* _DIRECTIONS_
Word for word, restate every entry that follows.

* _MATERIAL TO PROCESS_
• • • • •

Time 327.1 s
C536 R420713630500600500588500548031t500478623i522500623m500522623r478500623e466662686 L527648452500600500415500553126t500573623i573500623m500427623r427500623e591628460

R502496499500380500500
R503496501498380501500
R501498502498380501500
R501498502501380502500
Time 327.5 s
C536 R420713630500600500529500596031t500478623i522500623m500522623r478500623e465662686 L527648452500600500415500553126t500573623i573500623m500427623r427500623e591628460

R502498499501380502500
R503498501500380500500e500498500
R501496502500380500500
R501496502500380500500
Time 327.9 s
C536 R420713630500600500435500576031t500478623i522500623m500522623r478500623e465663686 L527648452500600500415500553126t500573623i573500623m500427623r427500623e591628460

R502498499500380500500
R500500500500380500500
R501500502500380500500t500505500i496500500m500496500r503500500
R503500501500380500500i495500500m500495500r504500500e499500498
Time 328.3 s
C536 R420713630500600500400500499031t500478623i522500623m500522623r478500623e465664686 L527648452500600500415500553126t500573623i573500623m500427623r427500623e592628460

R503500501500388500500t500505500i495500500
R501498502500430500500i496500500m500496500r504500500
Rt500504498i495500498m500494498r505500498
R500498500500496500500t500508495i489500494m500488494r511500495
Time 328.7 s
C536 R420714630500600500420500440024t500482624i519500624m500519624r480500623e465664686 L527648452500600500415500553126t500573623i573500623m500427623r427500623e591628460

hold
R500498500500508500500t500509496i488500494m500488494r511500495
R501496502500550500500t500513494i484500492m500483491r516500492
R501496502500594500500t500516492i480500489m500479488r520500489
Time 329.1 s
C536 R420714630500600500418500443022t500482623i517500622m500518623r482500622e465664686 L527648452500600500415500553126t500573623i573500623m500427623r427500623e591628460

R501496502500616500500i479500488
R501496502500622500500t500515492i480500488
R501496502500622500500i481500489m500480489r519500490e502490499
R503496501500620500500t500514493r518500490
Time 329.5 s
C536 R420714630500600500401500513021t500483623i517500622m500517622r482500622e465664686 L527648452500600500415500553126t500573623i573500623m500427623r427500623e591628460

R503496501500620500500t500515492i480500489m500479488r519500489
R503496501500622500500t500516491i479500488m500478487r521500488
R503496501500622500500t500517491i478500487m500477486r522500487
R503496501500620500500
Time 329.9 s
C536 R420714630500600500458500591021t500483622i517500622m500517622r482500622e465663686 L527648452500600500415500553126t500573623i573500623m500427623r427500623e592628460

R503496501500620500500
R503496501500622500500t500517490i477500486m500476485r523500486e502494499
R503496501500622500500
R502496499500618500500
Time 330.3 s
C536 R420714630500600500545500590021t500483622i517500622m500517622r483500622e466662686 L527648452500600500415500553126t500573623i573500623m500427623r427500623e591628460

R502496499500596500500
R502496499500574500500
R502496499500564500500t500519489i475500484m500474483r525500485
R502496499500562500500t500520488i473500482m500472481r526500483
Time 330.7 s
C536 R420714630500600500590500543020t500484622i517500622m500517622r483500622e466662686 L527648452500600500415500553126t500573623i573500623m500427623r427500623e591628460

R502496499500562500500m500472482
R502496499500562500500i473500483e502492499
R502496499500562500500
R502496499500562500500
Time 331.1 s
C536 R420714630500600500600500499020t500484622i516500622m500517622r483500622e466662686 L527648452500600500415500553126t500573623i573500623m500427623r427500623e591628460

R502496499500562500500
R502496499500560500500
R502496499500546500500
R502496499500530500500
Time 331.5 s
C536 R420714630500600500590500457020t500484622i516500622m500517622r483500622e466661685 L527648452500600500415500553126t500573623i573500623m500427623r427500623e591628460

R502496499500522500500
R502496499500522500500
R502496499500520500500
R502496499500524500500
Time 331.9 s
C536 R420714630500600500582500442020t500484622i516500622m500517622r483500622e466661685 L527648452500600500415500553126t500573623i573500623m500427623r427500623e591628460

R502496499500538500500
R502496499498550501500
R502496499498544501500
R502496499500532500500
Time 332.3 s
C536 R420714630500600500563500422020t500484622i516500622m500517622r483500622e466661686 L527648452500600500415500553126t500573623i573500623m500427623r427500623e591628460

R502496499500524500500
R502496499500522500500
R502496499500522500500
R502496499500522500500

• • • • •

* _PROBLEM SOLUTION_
Time 327.1 s
C536 R420713630500600500588500548031t500478623i522500623m500522623r478500623e466662686 L527648452500600500415500553126t500573623i573500623m500427623r427500623e591628460

R502496499500380500500
R503496501498380501500
R501498502498380501500
R501498502501380502500
Time 327.5 s
C536 R420713630500600500529500596031t500478623i522500623m500522623r478500623e465662686 L527648452500600500415500553126t500573623i573500623m500427623r427500623e591628460

R502498499501380502500
R503498501500380500500e500498500
R501496502500380500500
R501496502500380500500
Time 327.9 s
C536 R420713630500600500435500576031t500478623i522500623m500522623r478500623e465663686 L527648452500600500415500553126t500573623i573500623m500427623r427500623e591628460

R502498499500380500500
R500500500500380500500
R501500502500380500500t500505500i496500500m500496500r503500500
R503500501500380500500i495500500m500495500r504500500e499500498
Time 328.3 s
C536 R420713630500600500400500499031t500478623i522500623m500522623r478500623e465664686 L527648452500600500415500553126t500573623i573500623m500427623r427500623e592628460

R503500501500388500500t500505500i495500500
R501498502500430500500i496500500m500496500r504500500
Rt500504498i495500498m500494498r505500498
R500498500500496500500t500508495i489500494m500488494r511500495
Time 328.7 s
C536 R420714630500600500420500440024t500482624i519500624m500519624r480500623e465664686 L527648452500600500415500553126t500573623i573500623m500427623r427500623e591628460

hold
R500498500500508500500t500509496i488500494m500488494r511500495
R501496502500550500500t500513494i484500492m500483491r516500492
R501496502500594500500t500516492i480500489m500479488r520500489
Time 329.1 s
C536 R420714630500600500418500443022t500482623i517500622m500518623r482500622e465664686 L527648452500600500415500553126t500573623i573500623m500427623r427500623e591628460

R501496502500616500500i479500488
R501496502500622500500t500515492i480500488
R501496502500622500500i481500489m500480489r519500490e502490499
R503496501500620500500t500514493r518500490
Time 329.5 s
C536 R420714630500600500401500513021t500483623i517500622m500517622r482500622e465664686 L527648452500600500415500553126t500573623i573500623m500427623r427500623e591628460

R503496501500620500500t500515492i480500489m500479488r519500489
R503496501500622500500t500516491i479500488m500478487r521500488
R503496501500622500500t500517491i478500487m500477486r522500487
R503496501500620500500
Time 329.9 s
C536 R420714630500600500458500591021t500483622i517500622m500517622r482500622e465663686 L527648452500600500415500553126t500573623i573500623m500427623r427500623e592628460

R503496501500620500500
R503496501500622500500t500517490i477500486m500476485r523500486e502494499
R503496501500622500500
R502496499500618500500
Time 330.3 s
C536 R420714630500600500545500590021t500483622i517500622m500517622r483500622e466662686 L527648452500600500415500553126t500573623i573500623m500427623r427500623e591628460

R502496499500596500500
R502496499500574500500
R502496499500564500500t500519489i475500484m500474483r525500485
R502496499500562500500t500520488i473500482m500472481r526500483
Time 330.7 s
C536 R420714630500600500590500543020t500484622i517500622m500517622r483500622e466662686 L527648452500600500415500553126t500573623i573500623m500427623r427500623e591628460

R502496499500562500500m500472482
R502496499500562500500i473500483e502492499
R502496499500562500500
R502496499500562500500
Time 331.1 s
C536 R420714630500600500600500499020t500484622i516500622m500517622r483500622e466662686 L527648452500600500415500553126t500573623i573500623m500427623r427500623e591628460

R502496499500562500500
R502496499500560500500
R502496499500546500500
R502496499500530500500
Time 331.5 s
C536 R420714630500600500590500457020t500484622i516500622m500517622r483500622e466661685 L527648452500600500415500553126t500573623i573500623m500427623r427500623e591628460

R502496499500522500500
R502496499500522500500
R502496499500520500500
R502496499500524500500
Time 331.9 s
C536 R420714630500600500582500442020t500484622i516500622m500517622r483500622e466661685 L527648452500600500415500553126t500573623i573500623m500427623r427500623e591628460

R502496499500538500500
R502496499498550501500
R502496499498544501500
R502496499500532500500
Time 332.3 s
C536 R420714630500600500563500422020t500484622i516500622m500517622r483500622e466661686 L527648452500600500415500553126t500573623i573500623m500427623r427500623e591628460

R502496499500524500500
R502496499500522500500
R502496499500522500500
R502496499500522500500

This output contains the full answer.